"Ich verstehe nicht, was mit dir los ist", sagt mir Onkel Richard offen ins Gesicht. "Für mich wirst du immer meine Nichte Wiebke sein."
Mein Opa hat Geburtstag, weswegen ich mich wieder auf einer Familienfeier befinde, zu der auch einige Freunde eingeladen sind. Gerade noch habe ich mich mit einem Kindheitsfreund meines Vaters über Sozialisation und die strukturelle Diskriminierung von Frauen gesprochen, und natürlich sind wir darüber auch auf das Thema gestoßen, welches mich momentan am Meisten umtreibt.
"Natürlich liebe ich dich immer noch wie vorher", fährt mein Patenonkel fort. "Die Sorge, die ich bei dir habe, ist die, dass du dir das Leben damit unnötig schwer machst."
Für die Dauer dieser Worte erstarrt meine Welt. "Ich mache es mir nicht schwer", sage ich heiser, "Menschen wie du tun es." Unter der Erstarrung in mir spüre ich heiße Wut hochlodern. Es ist in Ordnung, dass er es nicht versteht. Immerhin reiße ich ein komplexes Thema an, das sämtliche bekannte Strukturen auseinanderbrechen will - zumindest scheint es anfänglich so. Manchmal ist es selbst mir zu komplex und verwirrt mich. In diesen Momenten überkommt mich oft der Selbstzweifel.
"Ich habe mir das nicht ausgesucht, Onkel Richard. Ich bin nicht eines Morgens mit dem Gedanken aufgewacht, es wäre eine gute Idee, mich etwaigem Unverständnis und daraus resultierender Ablehnung auszusetzen. Das ist es, wer ich bin, Richard, und ich habe das Recht, diesen Teil von mir auszuleben. Ich will mich nicht verstellen müssen, damit uneinsichtige und ignorante Menschen wie du sich auf ihren festgefahrenen Vorstellungen ausruhen können!" Meine Wangen sind heiß und mein Herz wummert schnell, während ich mich in Rage rede. Auch meine Stimme ist lauter geworden, was aber im Gelächter der anderen Gäste, die in andere Gespräche verwickelt sind, unter.

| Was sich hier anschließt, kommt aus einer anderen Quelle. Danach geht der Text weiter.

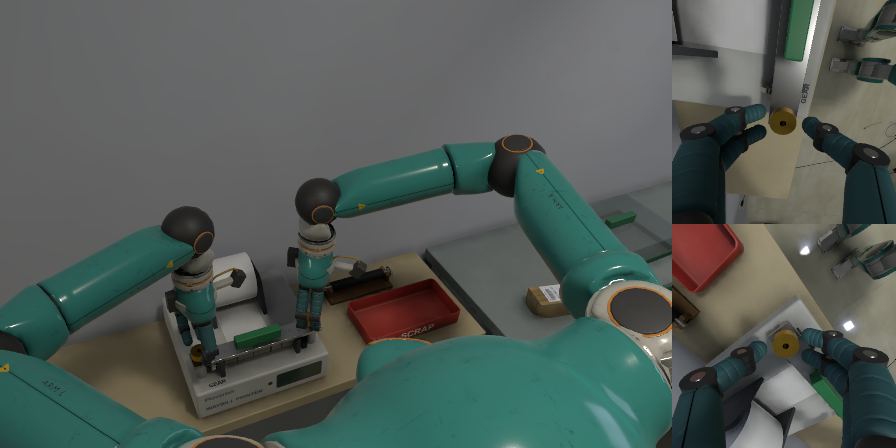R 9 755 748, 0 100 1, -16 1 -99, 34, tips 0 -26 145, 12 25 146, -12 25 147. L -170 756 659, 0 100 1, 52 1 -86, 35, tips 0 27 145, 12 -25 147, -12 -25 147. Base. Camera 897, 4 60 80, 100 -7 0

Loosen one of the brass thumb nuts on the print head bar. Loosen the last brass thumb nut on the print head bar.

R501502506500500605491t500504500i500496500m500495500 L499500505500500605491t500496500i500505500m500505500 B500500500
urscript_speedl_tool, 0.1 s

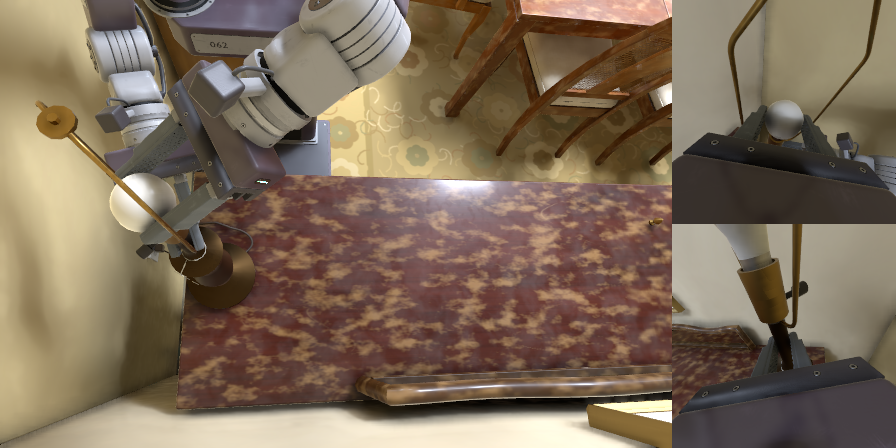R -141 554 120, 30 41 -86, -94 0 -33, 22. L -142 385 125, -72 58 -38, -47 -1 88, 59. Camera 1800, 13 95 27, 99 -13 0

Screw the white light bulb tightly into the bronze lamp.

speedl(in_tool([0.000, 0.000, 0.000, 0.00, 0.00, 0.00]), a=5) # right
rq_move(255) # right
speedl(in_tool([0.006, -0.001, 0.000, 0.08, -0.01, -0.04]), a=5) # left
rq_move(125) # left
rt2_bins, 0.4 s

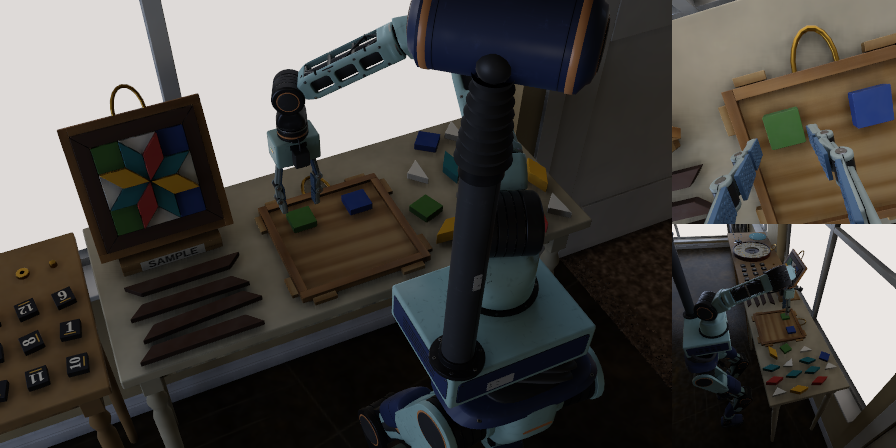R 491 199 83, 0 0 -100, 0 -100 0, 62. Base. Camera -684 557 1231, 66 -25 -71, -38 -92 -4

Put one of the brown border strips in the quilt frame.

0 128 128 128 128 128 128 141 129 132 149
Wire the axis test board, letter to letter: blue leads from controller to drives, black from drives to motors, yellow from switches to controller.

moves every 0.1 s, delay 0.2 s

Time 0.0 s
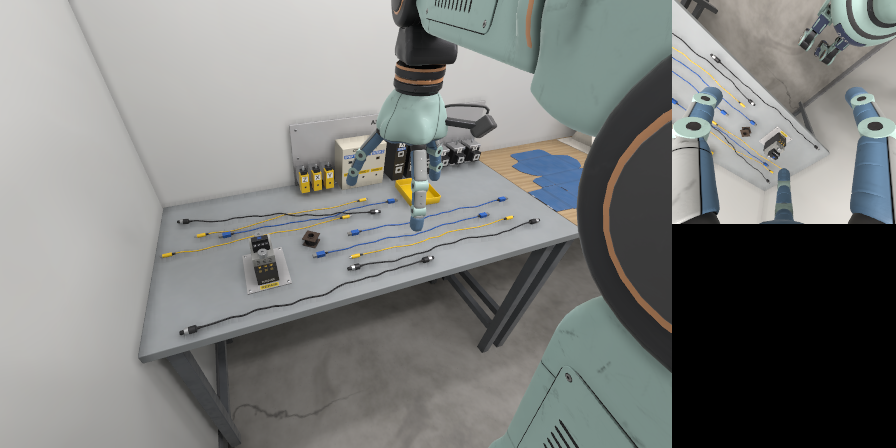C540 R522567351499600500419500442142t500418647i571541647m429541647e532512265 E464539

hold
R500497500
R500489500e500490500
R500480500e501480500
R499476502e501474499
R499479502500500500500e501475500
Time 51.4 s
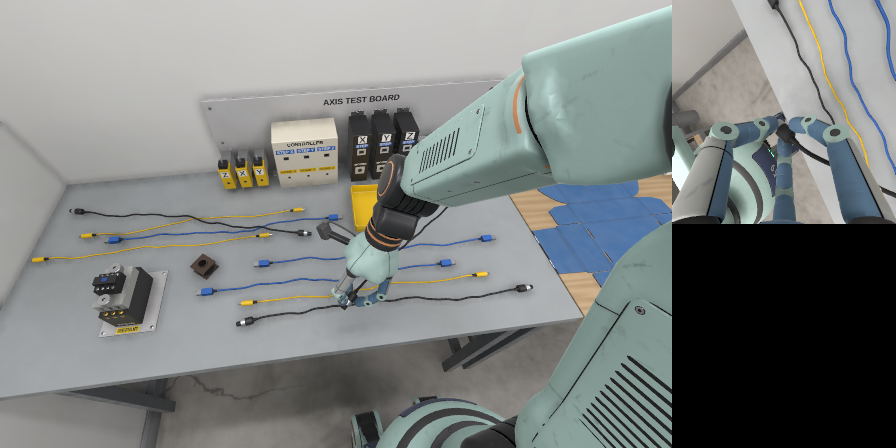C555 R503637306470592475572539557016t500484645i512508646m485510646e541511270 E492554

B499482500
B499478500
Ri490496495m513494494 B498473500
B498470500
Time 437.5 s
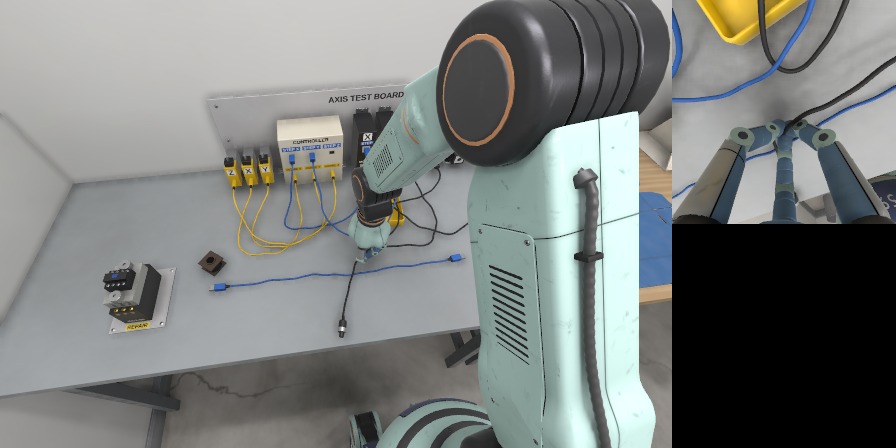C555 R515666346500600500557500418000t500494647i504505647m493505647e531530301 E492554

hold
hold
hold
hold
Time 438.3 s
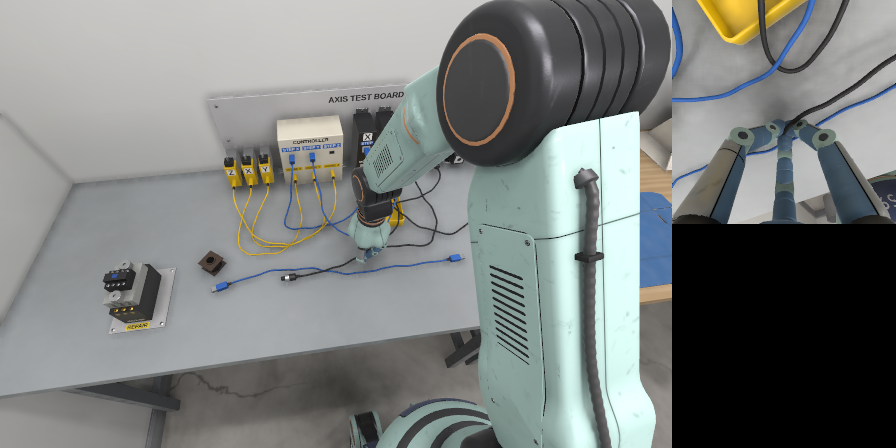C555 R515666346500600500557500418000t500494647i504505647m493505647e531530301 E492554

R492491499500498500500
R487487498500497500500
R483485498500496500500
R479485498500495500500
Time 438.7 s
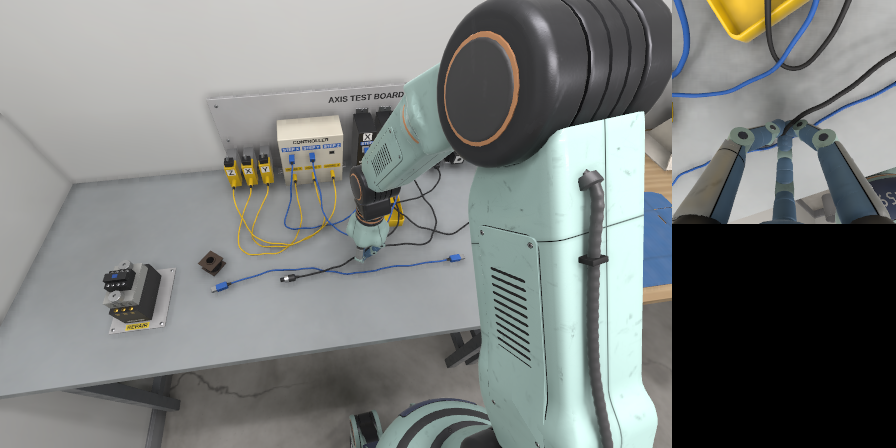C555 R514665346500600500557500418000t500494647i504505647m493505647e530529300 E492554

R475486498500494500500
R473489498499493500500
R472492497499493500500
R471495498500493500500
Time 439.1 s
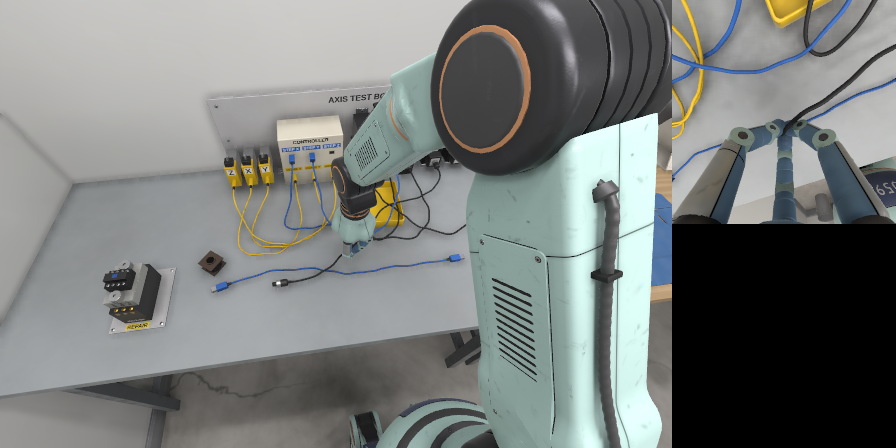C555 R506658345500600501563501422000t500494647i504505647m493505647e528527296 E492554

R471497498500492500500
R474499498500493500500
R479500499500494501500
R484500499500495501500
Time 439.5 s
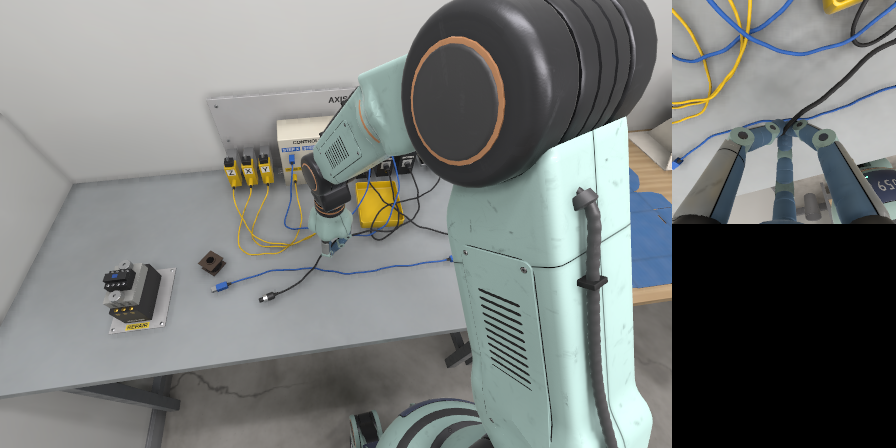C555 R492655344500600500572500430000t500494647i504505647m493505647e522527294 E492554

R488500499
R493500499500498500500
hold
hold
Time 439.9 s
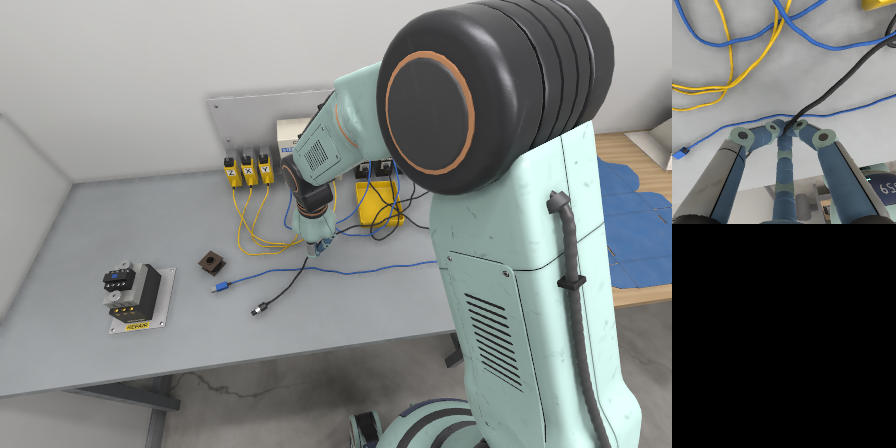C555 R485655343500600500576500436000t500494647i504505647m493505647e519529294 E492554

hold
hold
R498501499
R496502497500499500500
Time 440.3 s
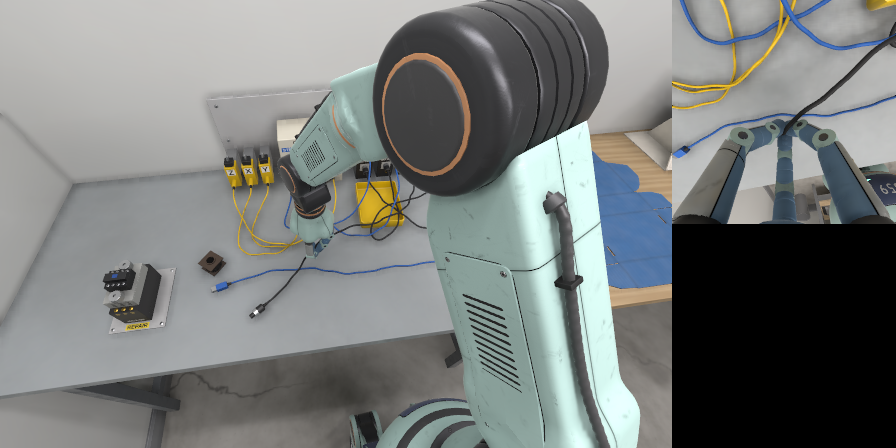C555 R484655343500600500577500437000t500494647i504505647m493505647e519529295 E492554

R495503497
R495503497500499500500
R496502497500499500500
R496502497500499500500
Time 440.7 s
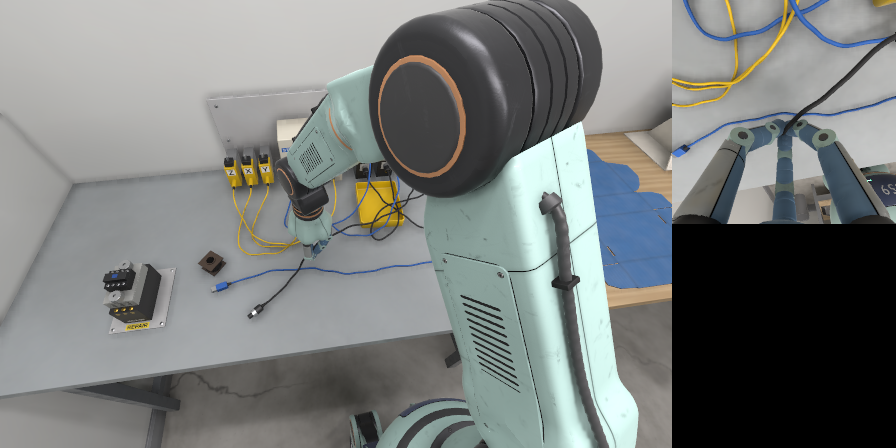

"Bleib mal ruhig", sagt Onkel Richard. Ich muss mich zusammenreißen, um ihm nicht sämtliche Beschimpfungen an den Kopf zu werfen. "Niemand verlangt von dir, dich zu verstellen, außerdem-"
"Doch, genau das verlangst du gerade!", unterbreche ich ihn fiepsend. "Genau das hast du gerade gesagt. Du hast gesagt, dass ich mir das ganze nur einbilde. Dass ich eine Frau bin und mich auch so geben soll. Um deine Realität nicht durcheinander zu bringen, muss ich mich also verstellen, denn ich bin keine Frau!" Von den letzten Worten betone ich jedes einzelne. "Das ist so, als würdest du jeden Tag gezwungen werden, ein Kleid zu tragen."
Onkel Richard schüttelt den Kopf, als wäre keines meiner Worte von Bedeutung. "Ich mache mir nur Sorgen, dass du durch dieses Nonbinary-sein deine Zukunft vernachlässigst."
Erst jetzt bemerke ich allmählich den Kloß, der sich in meiner Kehle festgesetzt hat, und meine zitternden Hände. "Das ist nicht mein gesamter Lebensinhalt", sage ich leise. "Ja, ich bin nonbinär, und ja, es ist mir wichtig, entsprechend behandelt zu werden. Dafür kämpfe ich. Aber ich bin immer noch dieselbe Person! Ich male, ich interessiere mich für Psychologie, ich mache unangebrachte Witze und ich bewerbe mich für Unis - Ich bin keine Fremde geworden!" Tränen steigen mir in die Augen, als ich in dieses leere Gesicht vor mir schaue, das mich nicht sehen kann. Hastig lege ich mein Besteck zusammen und stehe mit einer schnellen Entschuldigung auf. Was Onkel Richard sagt, höre ich nicht mehr, und ich will es auch gar nicht hören.
Ich hatte immer gewusst, dass ich auf Ablehnung stoßen werde, und insgeheim habe ich geahnt, dass ich dem innerhalb meiner Familie begegnen werde. Doch etwas zu erahnen und mit ebendem konfrontiert zu werden, ist etwas vollkommen unterschiedliches.
Das Damenklo betrete ich mit geschlossenen Augen, um das Schild an der Tür nicht zu sehen. Erst dort schaffe ich es, einigermaßen durchzuatmen. Die Feierlichkeit verlassen wir dennoch verfrüht.